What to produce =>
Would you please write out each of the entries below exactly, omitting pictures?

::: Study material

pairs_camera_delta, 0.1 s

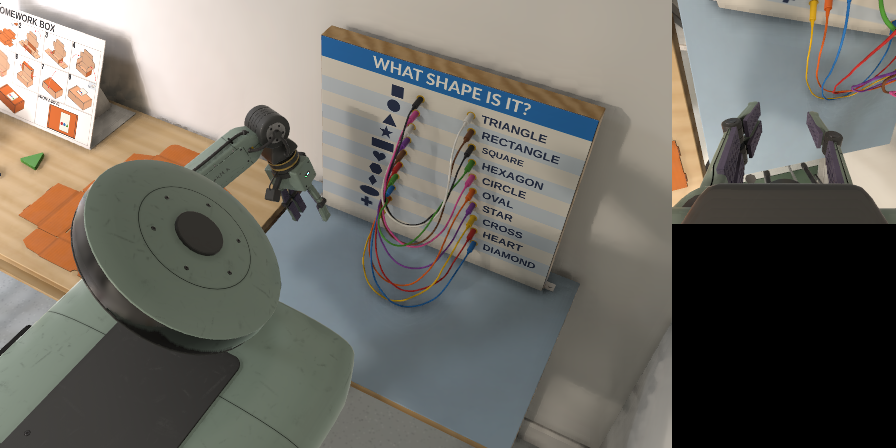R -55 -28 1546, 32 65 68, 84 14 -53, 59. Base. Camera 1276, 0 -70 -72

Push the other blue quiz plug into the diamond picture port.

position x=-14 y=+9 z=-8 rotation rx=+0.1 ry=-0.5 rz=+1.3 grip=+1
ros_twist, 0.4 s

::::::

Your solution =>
pairs_camera_delta, 0.1 s

R -55 -28 1546, 32 65 68, 84 14 -53, 59. Base. Camera 1276, 0 -70 -72

Push the other blue quiz plug into the diamond picture port.

position x=-14 y=+9 z=-8 rotation rx=+0.1 ry=-0.5 rz=+1.3 grip=+1
ros_twist, 0.4 s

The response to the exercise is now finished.